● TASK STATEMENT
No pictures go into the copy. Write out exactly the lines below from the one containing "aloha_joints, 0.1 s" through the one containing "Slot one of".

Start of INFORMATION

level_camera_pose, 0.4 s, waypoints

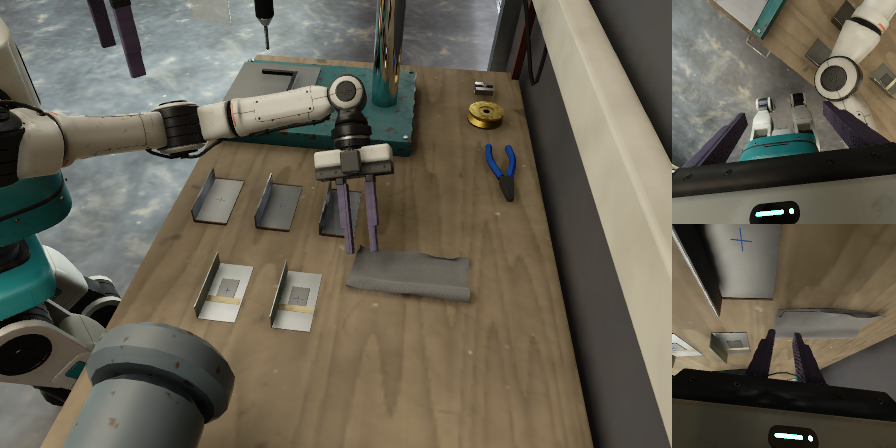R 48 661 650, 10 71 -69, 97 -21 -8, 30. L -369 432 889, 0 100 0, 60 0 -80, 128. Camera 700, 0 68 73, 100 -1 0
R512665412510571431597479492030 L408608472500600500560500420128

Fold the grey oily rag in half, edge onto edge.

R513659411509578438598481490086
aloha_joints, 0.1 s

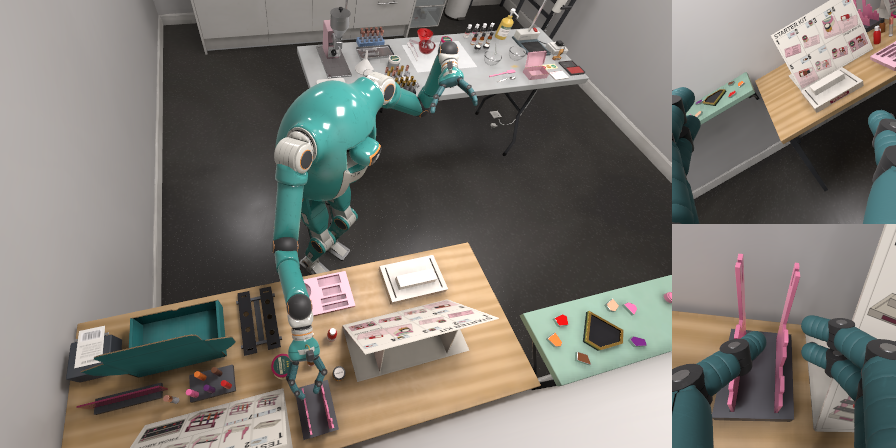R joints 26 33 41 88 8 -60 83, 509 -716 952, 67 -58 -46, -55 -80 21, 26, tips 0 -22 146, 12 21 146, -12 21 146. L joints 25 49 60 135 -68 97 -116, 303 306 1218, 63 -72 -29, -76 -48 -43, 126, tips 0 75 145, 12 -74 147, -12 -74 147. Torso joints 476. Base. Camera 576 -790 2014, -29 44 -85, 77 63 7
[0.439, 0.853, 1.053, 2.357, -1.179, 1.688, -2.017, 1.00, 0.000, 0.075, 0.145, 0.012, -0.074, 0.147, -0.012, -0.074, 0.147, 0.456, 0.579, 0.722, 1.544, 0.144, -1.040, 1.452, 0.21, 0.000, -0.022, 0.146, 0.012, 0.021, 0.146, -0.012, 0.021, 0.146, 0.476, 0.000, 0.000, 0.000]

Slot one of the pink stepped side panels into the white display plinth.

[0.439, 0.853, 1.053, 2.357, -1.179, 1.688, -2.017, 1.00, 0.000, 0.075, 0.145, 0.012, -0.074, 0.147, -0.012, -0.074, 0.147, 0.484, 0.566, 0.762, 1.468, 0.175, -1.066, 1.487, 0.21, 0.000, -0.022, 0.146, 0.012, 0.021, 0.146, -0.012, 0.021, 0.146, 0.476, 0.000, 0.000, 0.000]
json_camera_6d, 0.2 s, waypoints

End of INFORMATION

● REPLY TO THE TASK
aloha_joints, 0.1 s

R joints 26 33 41 88 8 -60 83, 509 -716 952, 67 -58 -46, -55 -80 21, 26, tips 0 -22 146, 12 21 146, -12 21 146. L joints 25 49 60 135 -68 97 -116, 303 306 1218, 63 -72 -29, -76 -48 -43, 126, tips 0 75 145, 12 -74 147, -12 -74 147. Torso joints 476. Base. Camera 576 -790 2014, -29 44 -85, 77 63 7
[0.439, 0.853, 1.053, 2.357, -1.179, 1.688, -2.017, 1.00, 0.000, 0.075, 0.145, 0.012, -0.074, 0.147, -0.012, -0.074, 0.147, 0.456, 0.579, 0.722, 1.544, 0.144, -1.040, 1.452, 0.21, 0.000, -0.022, 0.146, 0.012, 0.021, 0.146, -0.012, 0.021, 0.146, 0.476, 0.000, 0.000, 0.000]

Slot one of the pink stepped side panels into the white display plinth.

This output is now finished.